Sure, I’d be happy to, although it’s something I’ll be writing up at length in the near future.
The hook for Root is, of course, the EXTREME ASYMMETRY!!!1! (enthusiasm mine). Like Vast, another game from the same publisher but not the same designer, each faction is like it’s own game. When you sit down to teach Root or Vast, you essentially have to teach a separate game for each faction. This is especially true of Vast, where there are very few points of gameplay commonality among the factions. Root has the advantage of a core gameplay you can teach before folding in the faction specifics. But it’s still a lot to take in, compounded by each faction that’s going to play.
When you have four players, and four factions that have to be learned, I think it’s information overload. Anyone can listen to you explain the base gameplay and one faction. Most people have the patience and especially curiosity for a second faction. The third can get iffy and you’ll invariably have people starting to get antsy wanting to play already, and starting to lose track of what the first faction did. A fourth is, I feel, a faction too far.
Furthermore, the fourth faction in Root is a weird one. Root supports up to six players when you add the expansion, but I don’t think it’s because it was designed that way so much as because there are that many factions that were designed. If that makes sense. When you buy the base set, you get four factions, so, sure, naturally you might think four players. But the rules encourage you to mix and match among all the factions, and not necessarily to think of it as each faction needing to be present in each game (like, for instance, the COIN series, which Root resembles).
But anyway, yes, you get four factions in the base set. The regular factions for a starting three-player game are 1) cats, 2) birds, and 3) an alliance of mice, foxes, and rabbits. They’re each basically playing a territory control game against each other, and each is more complex than the last. But if you start with a four-player game, you’re adding in the fourth faction, which is a lone raccoon running around doing his own thing, with no interest or ability to play the territory control game. And there’s no incentive to attack the little guy because a) a player can’t get territory from him, and b) a player doesn’t earn VPs from him like when he attacks other factions, which is one of the ways Root encourages conflict among players. The raccoon opts out of this part of the design. So in a four player game, he’s going to be off doing his own thing, underfoot but most likely unchecked, and he’ll probably win because players won’t know the meta-game for how to deal with the raccoon. Instead, there will be a point when suddenly everyone realizes, oh, the raccoon is going to win and there’s nothing we can do to stop him. They didn’t realize that they had to stop him earlier.

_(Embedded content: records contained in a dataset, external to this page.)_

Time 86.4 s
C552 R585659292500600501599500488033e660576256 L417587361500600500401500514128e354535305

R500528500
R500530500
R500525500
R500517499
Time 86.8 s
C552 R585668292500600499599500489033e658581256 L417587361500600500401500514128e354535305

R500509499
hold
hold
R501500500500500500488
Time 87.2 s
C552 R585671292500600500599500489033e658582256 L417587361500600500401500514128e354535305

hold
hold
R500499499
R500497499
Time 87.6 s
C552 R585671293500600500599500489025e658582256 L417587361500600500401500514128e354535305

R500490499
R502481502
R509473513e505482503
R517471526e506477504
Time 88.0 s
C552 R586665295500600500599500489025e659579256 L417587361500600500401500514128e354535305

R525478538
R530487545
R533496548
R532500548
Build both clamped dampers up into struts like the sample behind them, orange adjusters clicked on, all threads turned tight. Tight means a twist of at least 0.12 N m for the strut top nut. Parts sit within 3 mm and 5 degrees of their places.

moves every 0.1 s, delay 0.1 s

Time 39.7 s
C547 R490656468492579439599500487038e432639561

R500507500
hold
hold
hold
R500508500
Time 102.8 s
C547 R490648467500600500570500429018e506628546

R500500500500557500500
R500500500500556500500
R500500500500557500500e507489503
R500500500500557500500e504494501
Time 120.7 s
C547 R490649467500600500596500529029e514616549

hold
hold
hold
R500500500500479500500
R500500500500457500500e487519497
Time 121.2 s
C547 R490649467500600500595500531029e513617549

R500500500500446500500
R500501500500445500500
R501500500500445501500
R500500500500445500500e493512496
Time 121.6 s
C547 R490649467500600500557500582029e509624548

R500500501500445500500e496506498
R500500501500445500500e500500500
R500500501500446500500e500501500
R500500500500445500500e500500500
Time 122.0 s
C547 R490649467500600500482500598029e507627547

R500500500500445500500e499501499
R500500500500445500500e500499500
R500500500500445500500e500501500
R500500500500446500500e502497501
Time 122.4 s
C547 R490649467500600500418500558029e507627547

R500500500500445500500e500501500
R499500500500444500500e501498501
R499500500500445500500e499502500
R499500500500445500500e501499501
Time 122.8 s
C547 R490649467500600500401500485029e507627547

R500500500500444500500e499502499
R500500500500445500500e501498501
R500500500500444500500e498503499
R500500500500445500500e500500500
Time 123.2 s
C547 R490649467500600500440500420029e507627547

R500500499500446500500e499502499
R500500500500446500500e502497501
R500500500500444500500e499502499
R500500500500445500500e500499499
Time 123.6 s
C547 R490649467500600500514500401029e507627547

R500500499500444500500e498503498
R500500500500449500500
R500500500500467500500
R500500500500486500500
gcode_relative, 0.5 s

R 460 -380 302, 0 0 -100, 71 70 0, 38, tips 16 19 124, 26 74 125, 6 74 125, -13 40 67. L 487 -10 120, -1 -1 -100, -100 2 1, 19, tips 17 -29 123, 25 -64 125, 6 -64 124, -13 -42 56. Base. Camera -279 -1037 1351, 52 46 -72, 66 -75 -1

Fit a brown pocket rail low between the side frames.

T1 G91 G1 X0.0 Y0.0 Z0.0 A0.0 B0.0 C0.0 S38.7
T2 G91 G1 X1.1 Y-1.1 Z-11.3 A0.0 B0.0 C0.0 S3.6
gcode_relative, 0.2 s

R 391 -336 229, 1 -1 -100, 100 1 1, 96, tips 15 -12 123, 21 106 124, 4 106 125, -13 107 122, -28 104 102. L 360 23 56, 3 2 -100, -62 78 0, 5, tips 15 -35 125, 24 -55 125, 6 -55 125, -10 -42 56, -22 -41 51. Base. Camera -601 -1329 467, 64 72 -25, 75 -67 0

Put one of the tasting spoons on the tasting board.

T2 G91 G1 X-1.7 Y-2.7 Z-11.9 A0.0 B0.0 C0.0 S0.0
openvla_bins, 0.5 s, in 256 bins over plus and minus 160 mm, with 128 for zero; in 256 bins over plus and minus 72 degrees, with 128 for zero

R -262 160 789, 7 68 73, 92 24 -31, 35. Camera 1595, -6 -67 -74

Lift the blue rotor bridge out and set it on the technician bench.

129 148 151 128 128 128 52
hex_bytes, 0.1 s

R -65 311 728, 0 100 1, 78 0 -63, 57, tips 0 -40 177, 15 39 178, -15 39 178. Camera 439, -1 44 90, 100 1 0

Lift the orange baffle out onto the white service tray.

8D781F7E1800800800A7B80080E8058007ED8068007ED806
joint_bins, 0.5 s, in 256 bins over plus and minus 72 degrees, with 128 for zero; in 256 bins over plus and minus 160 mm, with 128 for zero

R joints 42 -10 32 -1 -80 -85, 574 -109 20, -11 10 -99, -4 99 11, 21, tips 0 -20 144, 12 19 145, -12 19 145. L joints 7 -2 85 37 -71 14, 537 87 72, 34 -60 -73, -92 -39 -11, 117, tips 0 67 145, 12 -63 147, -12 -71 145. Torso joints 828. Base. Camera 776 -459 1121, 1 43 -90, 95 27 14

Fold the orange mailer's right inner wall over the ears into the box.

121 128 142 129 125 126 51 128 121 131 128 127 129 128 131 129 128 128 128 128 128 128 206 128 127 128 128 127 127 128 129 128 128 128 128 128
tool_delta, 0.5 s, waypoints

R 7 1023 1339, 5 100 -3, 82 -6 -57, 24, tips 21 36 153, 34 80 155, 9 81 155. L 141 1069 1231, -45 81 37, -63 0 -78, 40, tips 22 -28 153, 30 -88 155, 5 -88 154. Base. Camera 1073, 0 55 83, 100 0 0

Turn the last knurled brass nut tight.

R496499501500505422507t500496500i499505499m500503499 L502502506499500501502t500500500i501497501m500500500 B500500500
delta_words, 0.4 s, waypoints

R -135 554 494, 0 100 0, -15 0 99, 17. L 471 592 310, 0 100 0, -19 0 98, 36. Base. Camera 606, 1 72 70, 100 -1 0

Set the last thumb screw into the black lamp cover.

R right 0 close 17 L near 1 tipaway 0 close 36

Of course, if you have the expansion and you really want to throw a new player into a four-player game, you can leave out the raccoon and add the lizards or otters instead (tip: add the otters!). But you still have the problem of information overload.
Now I’m not saying Root won’t be a perfectly fine time for four new players, and it’s dynamic and fascinating enough that anyone who appreciates boardgame design won’t mind being unable to track everything going on because there are four factions. But I think the best way to get a new player to appreciate it – and more importantly understand it, which is a prerequisite for fully appreciating it – is to make sure he or she plays two games, one right after the other, controlling a different faction each time. With three players, the games will be shorter and therefore it will be easier to get two games played. And a new player will get to see two-thirds of what you’ve taught, getting a sense for two of the factions from both inside and outside.
Of course, this will vary by group. But for most of the folks I play with, I strongly feel the best way to show them the game is with exactly three players. In fact, I feel strongly enough about it that I’ve opted to sit out when I’m a fourth player. But once you’ve gotten someone past a two-game learning session with three players, by all means, add in a fourth player!